The Tiny Habit That Took My Daily Steps From 4,500 to 8,500+
Ever since I started working on increasing my steps, I knew one thing: It had to be simple.
I don’t have hours to spare in my day. I’ve got a five-year-old and a two-year-old. I run a business. And like many of the women I coach, if I’m adding something new to my health routine, it needs to fit into my life, not compete with it.
So instead of trying to force long walks into my schedule, I focused on small tweaks that could naturally add more movement to my day.
A few years ago (right after my son was born), my daily step count averaged around 4,500 steps per day. Not awful. But also not where I wanted to be. And I knew in a year I'd want to start working on some body composition goals, so I wanted to start setting the foundation for what would help lead me to success.
A common strategy I see people try is adding a 30-minute walk every day. And while that can absolutely work, there’s one problem with relying on a single block of time.
It can be fragile.
One busy morning
One sick kid
One work deadline
One bad night of sleep
And suddenly the whole plan disappears.
So instead of forcing a rigid routine, I practiced one of the core skills we teach inside GSD Coaching:
Flexible thinking.
Instead of asking:
“When will I go for a walk?”
I asked a different question:
“Where could movement already fit into my life?”
The Tiny Step Strategy
Instead of relying on one big walk, I started stacking small moments of movement throughout my day and attached them to things I was already doing.
Things like:
• Walking while talking on the phone
• Watching a show while walking on my walking pad
• Parking farther away
• Walking during work calls
• Moving and playing at the playground with my kids, instead of sitting
• Getting extra steps in while my daughter was at soccer practice
None of these moments felt like a big workout.
But together?
They started to add up.
Over time, those small shifts moved my daily average from 4,500 steps to over 8,500 steps per day.
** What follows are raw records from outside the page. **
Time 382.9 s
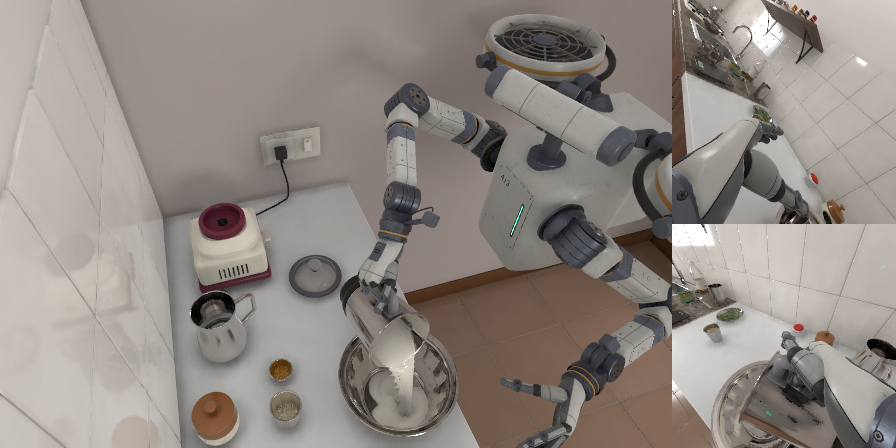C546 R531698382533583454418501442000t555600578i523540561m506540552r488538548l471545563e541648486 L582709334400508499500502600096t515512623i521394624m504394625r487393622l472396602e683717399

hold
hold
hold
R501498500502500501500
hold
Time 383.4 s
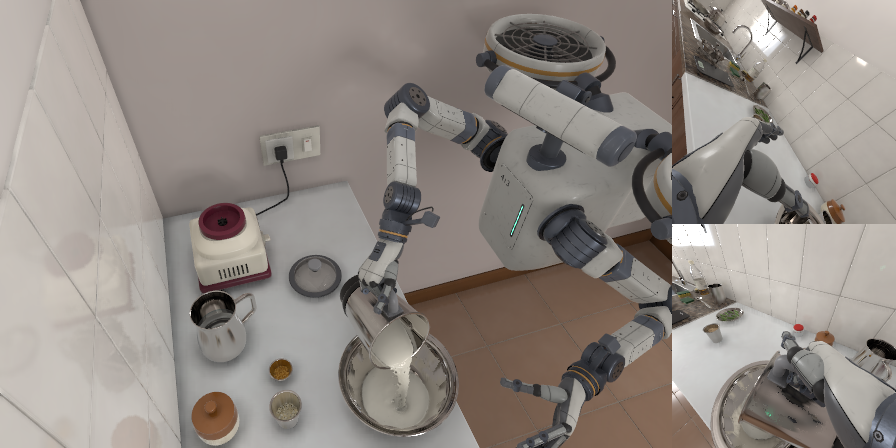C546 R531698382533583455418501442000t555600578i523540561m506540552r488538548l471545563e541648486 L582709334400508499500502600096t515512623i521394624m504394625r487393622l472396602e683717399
Not because I suddenly became more motivated.
Not because I found extra hours in my day.
But because I built on what I was already doing.
Why This Works (Behavior Change Science)
One of the biggest barriers to consistency is all-or-nothing thinking.
It sounds like this:
“If I don’t have time for a real workout, it’s not worth it.”
“Ten minutes doesn’t count.”
“I’ll start next week when things calm down.”
This kind of thinking keeps people stuck.
Flexible thinking helps shift you from rigid rules to aligned action.
Instead of thinking:
“It only counts if I do a 30-minute walk.”
You start asking:
“What’s one small action that moves me toward my goal, today?”
That’s where consistency and sustainability are built.
The Skill Most People Are Missing
Most people aren’t stuck because they don’t know what to do.
They’re stuck because they’re trying to follow perfect plans instead of flexible strategies.
And real life rarely cooperates with perfect plans.
Inside GSD Coaching, women learn how to:
Adjust their plans, without abandoning their goals
Take small actions, even when motivation is low
Build routines that work with their life, instead of fighting against it
Sustainable behavior change isn’t about perfection.
It’s about tiny steps that keep moving forward.